Australian flag carrier Qantas has announced it is expecting a return to profitability after more than two years of losses due to COVID-19. Qantas anticipates an underlying profit before tax of between $1.2 billion and $1.3 billion for the first half of the 2023 financial year. The company said the expected profitability would result from forward bookings, its latest assumptions of the second quarter, and current fuel prices. A return to profitability would end the run of five consecutive halves of heavy losses since COVID-19 first hit, resulting in a cumulative statutory loss of $7 billion. Qantas said net debt is expected to fall to between $3.2 billion and 3.4 billion at 31 December 2022, which is below the bottom of the target range of $3.9 billion.
Domestic travel demand remains strong across all categories. Revenue intakes for business purposes are over 100 per cent of pre-COVID levels and leisure intakes have further strengthened to over 130 per cent. Yields from international markets are particularly strong but are expected to moderate as Qantas and other carriers steadily increase capacity. Qantas Loyalty expects to post record earnings for the first half and is on track to reach its FY23 EBIT target of $425 million–$450 million.
The broader operating environment remains complex with high fuel prices and high inflation, as well as higher interest rates impacting on consumer confidence. However, robust demand indicates that people are prioritising spending on travel above other categories, which supports the Group’s ability to fully recover higher fuel costs through fares. Fuel prices are now around 75 percent higher than pre-COVID, compared with around 60 percent in August 2022.
GROUP CAPACITY SETTINGS AND FLEET
Group international capacity is now expected to increase from 61 percent of pre-COVID levels in first half of FY23 to 77 percent in the second half. This is largely determined by the ability to return additional A380s from storage and required maintenance, as well as the delivery of three new Boeing 787-9 Dreamliners for Qantas International and additional Airbus A321LRs for Jetstar.
Group domestic capacity will be 94 percent of pre-COVID levels for 1H23, growing to around 100 percent for the second half – which is six percentage points below previous capacity guidance. This reduction is designed to protect the sustained improvement in operational performance as the broader industry recovers.
Operational performance has continued to improve towards pre-COVID levels, despite some extreme weather events on the east coast, air traffic control limitations and a busy school holiday period nationally.
Qantas domestic’s on time performance increased from 67 percent in August to 69 percent in September, finishing ahead of its main competitor. While this is below the 75 percent target for some of the reasons mentioned above, performance in October has so far averaged 75 percent despite a four percentage point impact from continued extreme weather conditions.
Qantas’ cancellations fell from 4 percent in August to 2.4 percent in September. In October so far, only 1.7 percent of flights have been cancelled, which is market leading and better than pre-COVID levels.

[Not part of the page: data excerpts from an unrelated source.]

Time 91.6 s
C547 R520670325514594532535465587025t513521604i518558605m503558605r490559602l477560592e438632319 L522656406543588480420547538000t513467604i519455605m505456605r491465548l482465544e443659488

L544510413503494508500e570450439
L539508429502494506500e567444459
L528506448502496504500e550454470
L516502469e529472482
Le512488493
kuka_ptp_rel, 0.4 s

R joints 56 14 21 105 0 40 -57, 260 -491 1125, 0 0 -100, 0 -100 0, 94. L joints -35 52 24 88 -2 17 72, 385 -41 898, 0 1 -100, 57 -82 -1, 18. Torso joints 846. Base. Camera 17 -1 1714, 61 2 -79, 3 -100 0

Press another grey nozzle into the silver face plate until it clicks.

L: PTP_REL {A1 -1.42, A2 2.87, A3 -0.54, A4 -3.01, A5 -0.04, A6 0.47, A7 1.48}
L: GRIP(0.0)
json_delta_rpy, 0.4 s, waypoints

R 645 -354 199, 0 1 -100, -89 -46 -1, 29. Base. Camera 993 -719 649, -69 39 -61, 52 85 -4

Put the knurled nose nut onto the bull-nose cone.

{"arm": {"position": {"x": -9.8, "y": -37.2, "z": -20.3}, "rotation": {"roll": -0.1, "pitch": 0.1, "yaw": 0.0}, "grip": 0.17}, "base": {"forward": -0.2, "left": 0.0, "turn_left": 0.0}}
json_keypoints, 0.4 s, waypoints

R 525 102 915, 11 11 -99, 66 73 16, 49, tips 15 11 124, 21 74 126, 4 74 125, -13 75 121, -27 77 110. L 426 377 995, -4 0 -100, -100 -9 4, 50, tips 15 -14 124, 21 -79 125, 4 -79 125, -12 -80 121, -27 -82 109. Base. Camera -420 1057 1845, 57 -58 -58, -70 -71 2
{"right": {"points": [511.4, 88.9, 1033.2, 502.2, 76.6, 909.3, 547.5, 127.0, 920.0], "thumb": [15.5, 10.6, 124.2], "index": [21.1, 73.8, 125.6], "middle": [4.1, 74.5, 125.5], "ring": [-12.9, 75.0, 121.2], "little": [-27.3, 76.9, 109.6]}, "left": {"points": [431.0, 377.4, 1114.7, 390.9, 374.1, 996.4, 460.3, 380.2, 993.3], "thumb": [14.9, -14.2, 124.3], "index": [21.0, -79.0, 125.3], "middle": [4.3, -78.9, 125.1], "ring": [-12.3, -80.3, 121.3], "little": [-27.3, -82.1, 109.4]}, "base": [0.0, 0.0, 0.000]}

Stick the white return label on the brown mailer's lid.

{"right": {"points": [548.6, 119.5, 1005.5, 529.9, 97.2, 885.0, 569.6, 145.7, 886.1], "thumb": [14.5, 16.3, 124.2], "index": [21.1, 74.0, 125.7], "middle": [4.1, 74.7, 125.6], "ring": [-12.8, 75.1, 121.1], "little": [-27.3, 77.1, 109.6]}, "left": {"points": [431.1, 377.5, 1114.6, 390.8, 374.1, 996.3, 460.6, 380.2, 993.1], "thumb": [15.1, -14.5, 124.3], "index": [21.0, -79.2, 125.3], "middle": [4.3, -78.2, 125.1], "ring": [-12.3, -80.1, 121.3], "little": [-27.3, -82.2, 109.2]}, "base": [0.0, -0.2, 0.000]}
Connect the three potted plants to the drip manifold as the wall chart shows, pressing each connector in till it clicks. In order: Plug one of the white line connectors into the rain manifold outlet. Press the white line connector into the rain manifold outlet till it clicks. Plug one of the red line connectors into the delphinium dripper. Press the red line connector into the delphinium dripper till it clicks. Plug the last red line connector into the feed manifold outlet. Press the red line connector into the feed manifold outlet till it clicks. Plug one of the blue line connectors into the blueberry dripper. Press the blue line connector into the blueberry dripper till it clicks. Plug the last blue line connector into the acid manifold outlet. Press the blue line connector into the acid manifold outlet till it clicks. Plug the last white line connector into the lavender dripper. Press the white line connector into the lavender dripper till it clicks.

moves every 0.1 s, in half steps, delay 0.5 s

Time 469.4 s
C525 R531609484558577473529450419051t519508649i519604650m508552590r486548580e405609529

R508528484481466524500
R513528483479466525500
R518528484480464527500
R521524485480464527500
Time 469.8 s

Mishandled bags remained low at six per 1,000 passengers in September and into October.
Jetstar’s performance in September suffered significantly from six of its 11 wide-body aircraft being out of service simultaneously as a result of several lightning strikes, a bird strike, damage from runway debris and challenges with global supply chains for replacement parts. These aircraft have since returned to service; Jetstar’s domestic and international performance have stabilised significantly in October, with further improvements expected in November.
The Qantas Group announced a change to the wages policy covering around 20,000 employees. After a two-year freeze that reflects the bulk of the time the airline was in hibernation, annual wage increases will be adjusted upwards from 2 percent to 3 percent. This represents an extra $40 million per annum before compounding and is a return to the Group’s pre-COVID level of increase due to the speed of its financial recovery.
The increase will automatically apply to around 5,000 employees who have already agreed to 2 percent as part of their Enterprise Bargaining Agreements. (The average non-executive salary at Qantas is more than $100,000.)
This wage increase is in addition to the $5,000 recovery boost announced in June and the 1,000 share rights awarded to non-executive staff as part of a retention program, worth a further $5,000 on the current share price.
As part of decisions announced, around 3,600 employees who joined the Group after the cut off date for the retention program in mid-2021 will now receive 250 shares rights to recognise their role in the accelerated recovery. This applies to those employed with the Group today with rights expected to vest in August next year.
In August, the Group announced an upgrade to its staff travel program by increasing the benefits to employees and expanding access to more of their family and friends. To date, more than 10,000 new beneficiaries have been added.
Qantas Group CEO, Alan Joyce, said: “It’s been a really challenging time for the national carrier but today’s announcement shows how far we’ve come. Since August, we’ve seen a big improvement in our operational performance and an acceleration in our financial performance. It’s clear that maintaining our pre-COVID service levels requires a lot more operational buffer than it used to, especially when you consider the sick leave spikes and supply chain delays that the whole industry is dealing with. That means having more crew and more aircraft on standby and adjusting our flying schedule to help make that possible, until we’re confident that extra support is no longer needed.”